Geopolitics

Even the British are Coming: ASEAN and the Internationalization of the South China Sea

Thursday, June 10, 2021

For ASEAN policymakers, China’s assertive claims to the South China Sea are their biggest headache as they attempt to counter and rebalance growing Chinese dominance over the region through naval military activities and its signature Belt and Road Initiative, writes Aristyo Rizka Darmawan of the University of Indonesia. While ASEAN welcomes great-power and partner support – the US Freedom of Navigation Program in the region and the presence of other navies in or near the disputed waters, member states are eager not to push Beijing too far.

Even the British are Coming: ASEAN and the Internationalization of the South China Sea

En route to the tense Indo-Pacific: F35B fighter jet lands on the UK aircraft carrier Queen Elizabeth during exercises in the Mediterranean (Credit: POPhot Jay Allen/UK Ministry of Defence)

On May 22, the British government sent one of its biggest and most powerful warships, the aircraft carrier Queen Elizabeth to the Indo-Pacific, in particular the South China Sea. The 65,000-ton warship is carrying about 30 aircraft, including 10 US Marine Corps F-35s and 250 US marines on top of its 1,700-strong crew in a sign of strength from the UK and its support for partners in the region.

The Queen Elizabeth is accompanied by a carrier strike group comprising two destroyers, two anti-submarine frigates, two logistics ships and a nuclear submarine.

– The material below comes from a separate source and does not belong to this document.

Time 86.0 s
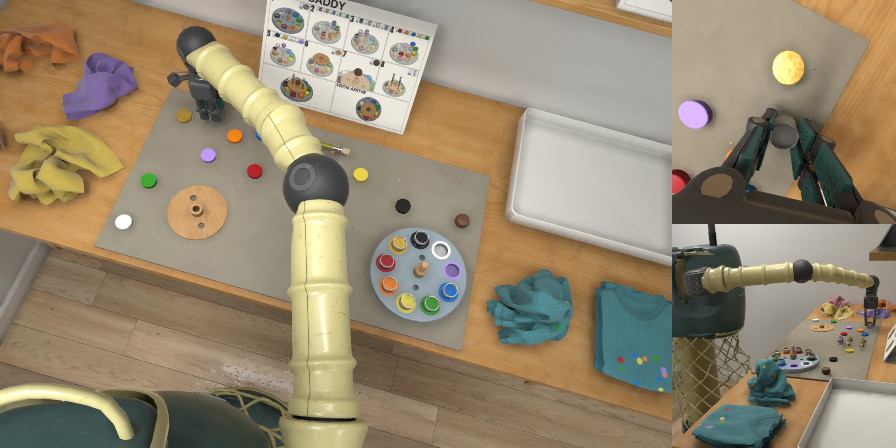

Also joining the aircraft carrier on its 28-week Pacific deployment are a US destroyer and a Dutch frigate. The British fleet represents the largest international deployment of Royal Navy warships since the Falklands War in 1982. This follows tours of six UK warships in the Indo-Pacific between January 2018 and October 2020. In 2023, Britain plans to despatch a Littoral Response Group, which would include an amphibious assault ship and a team of commandos.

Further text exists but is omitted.